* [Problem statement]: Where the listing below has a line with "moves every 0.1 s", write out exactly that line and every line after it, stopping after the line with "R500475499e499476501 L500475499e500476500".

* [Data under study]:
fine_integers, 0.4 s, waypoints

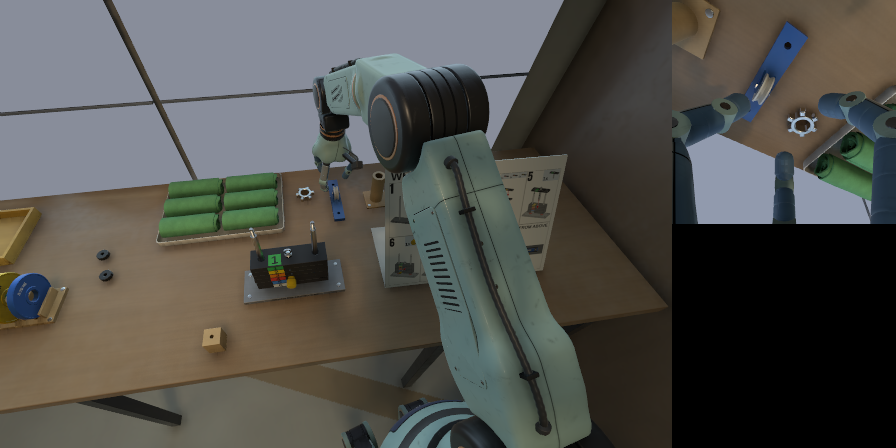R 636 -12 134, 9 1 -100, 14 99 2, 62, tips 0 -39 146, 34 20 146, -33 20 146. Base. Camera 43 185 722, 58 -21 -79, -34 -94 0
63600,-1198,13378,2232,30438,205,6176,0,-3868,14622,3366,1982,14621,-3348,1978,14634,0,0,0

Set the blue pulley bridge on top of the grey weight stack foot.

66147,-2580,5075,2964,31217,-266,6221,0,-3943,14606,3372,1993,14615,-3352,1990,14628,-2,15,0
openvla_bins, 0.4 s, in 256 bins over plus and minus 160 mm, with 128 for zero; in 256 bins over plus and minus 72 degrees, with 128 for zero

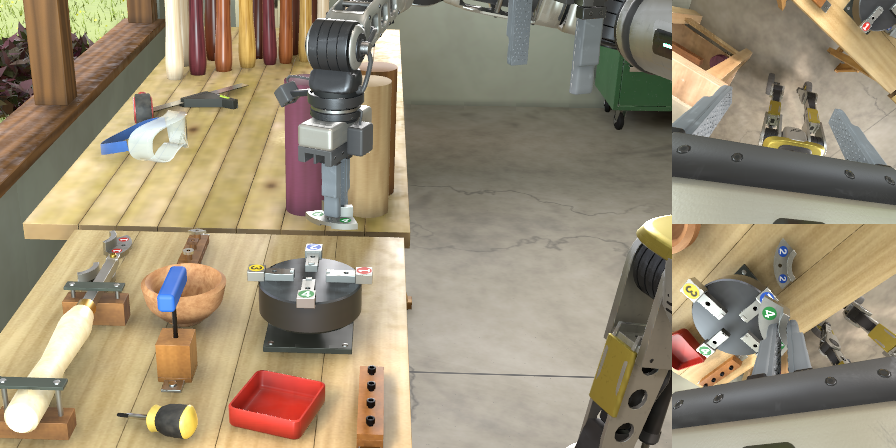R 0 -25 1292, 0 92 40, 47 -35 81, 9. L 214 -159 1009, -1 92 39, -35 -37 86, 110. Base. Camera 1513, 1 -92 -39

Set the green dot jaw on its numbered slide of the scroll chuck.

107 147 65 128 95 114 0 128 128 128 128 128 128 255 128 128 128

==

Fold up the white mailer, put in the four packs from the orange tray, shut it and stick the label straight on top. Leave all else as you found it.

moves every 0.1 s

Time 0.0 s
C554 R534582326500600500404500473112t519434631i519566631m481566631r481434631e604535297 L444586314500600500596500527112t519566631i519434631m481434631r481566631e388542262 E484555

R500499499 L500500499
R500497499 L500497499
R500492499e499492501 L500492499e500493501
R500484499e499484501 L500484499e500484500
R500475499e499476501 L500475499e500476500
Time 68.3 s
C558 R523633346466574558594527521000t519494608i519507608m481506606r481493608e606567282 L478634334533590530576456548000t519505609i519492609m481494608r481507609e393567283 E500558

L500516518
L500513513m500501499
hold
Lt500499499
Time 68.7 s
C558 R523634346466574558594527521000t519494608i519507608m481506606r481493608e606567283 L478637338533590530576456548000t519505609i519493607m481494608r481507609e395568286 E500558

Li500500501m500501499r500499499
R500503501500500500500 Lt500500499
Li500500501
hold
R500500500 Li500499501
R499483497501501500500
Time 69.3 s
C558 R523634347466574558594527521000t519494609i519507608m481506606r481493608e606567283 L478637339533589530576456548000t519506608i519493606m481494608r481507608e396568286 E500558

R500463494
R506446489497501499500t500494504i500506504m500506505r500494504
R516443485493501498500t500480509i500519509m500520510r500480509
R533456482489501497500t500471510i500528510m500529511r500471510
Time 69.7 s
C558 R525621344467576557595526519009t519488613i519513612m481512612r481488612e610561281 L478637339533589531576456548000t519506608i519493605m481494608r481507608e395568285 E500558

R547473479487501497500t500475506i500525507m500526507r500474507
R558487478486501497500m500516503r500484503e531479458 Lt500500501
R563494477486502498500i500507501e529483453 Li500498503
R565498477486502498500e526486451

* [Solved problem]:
moves every 0.1 s

Time 0.0 s
C554 R534582326500600500404500473112t519434631i519566631m481566631r481434631e604535297 L444586314500600500596500527112t519566631i519434631m481434631r481566631e388542262 E484555

R500499499 L500500499
R500497499 L500497499
R500492499e499492501 L500492499e500493501
R500484499e499484501 L500484499e500484500
R500475499e499476501 L500475499e500476500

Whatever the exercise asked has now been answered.